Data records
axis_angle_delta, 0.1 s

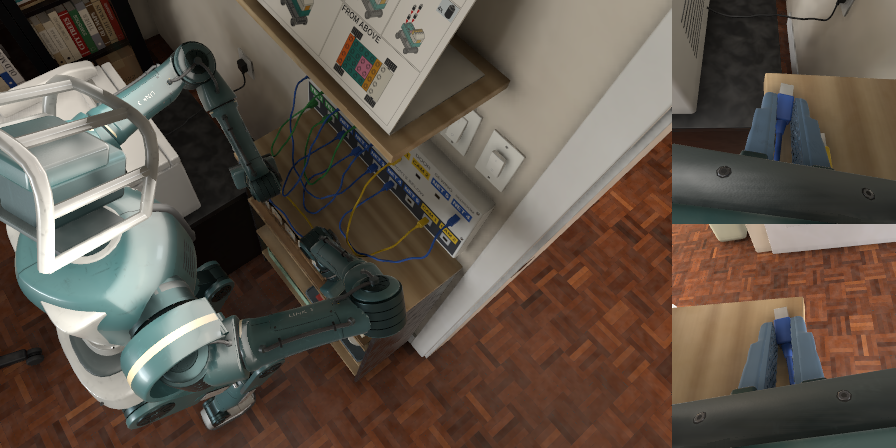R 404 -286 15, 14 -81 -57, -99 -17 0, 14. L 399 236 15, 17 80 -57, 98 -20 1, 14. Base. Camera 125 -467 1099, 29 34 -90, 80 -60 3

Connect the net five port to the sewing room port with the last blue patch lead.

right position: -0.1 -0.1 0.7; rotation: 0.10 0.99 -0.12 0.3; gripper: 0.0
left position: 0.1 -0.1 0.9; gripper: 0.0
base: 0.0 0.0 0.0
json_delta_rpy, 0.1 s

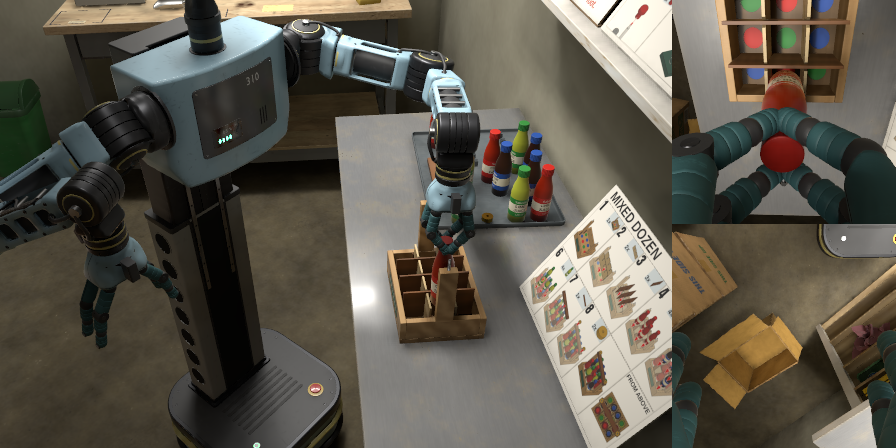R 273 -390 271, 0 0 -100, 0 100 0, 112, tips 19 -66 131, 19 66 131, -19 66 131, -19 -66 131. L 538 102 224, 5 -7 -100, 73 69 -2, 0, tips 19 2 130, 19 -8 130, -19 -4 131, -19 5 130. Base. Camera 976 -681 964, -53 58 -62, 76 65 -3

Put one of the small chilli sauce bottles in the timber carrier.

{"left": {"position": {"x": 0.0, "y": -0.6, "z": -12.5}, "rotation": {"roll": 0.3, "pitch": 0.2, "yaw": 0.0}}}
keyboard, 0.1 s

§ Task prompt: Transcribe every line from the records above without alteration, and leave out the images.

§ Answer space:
axis_angle_delta, 0.1 s

R 404 -286 15, 14 -81 -57, -99 -17 0, 14. L 399 236 15, 17 80 -57, 98 -20 1, 14. Base. Camera 125 -467 1099, 29 34 -90, 80 -60 3

Connect the net five port to the sewing room port with the last blue patch lead.

right position: -0.1 -0.1 0.7; rotation: 0.10 0.99 -0.12 0.3; gripper: 0.0
left position: 0.1 -0.1 0.9; gripper: 0.0
base: 0.0 0.0 0.0
json_delta_rpy, 0.1 s

R 273 -390 271, 0 0 -100, 0 100 0, 112, tips 19 -66 131, 19 66 131, -19 66 131, -19 -66 131. L 538 102 224, 5 -7 -100, 73 69 -2, 0, tips 19 2 130, 19 -8 130, -19 -4 131, -19 5 130. Base. Camera 976 -681 964, -53 58 -62, 76 65 -3

Put one of the small chilli sauce bottles in the timber carrier.

{"left": {"position": {"x": 0.0, "y": -0.6, "z": -12.5}, "rotation": {"roll": 0.3, "pitch": 0.2, "yaw": 0.0}}}
keyboard, 0.1 s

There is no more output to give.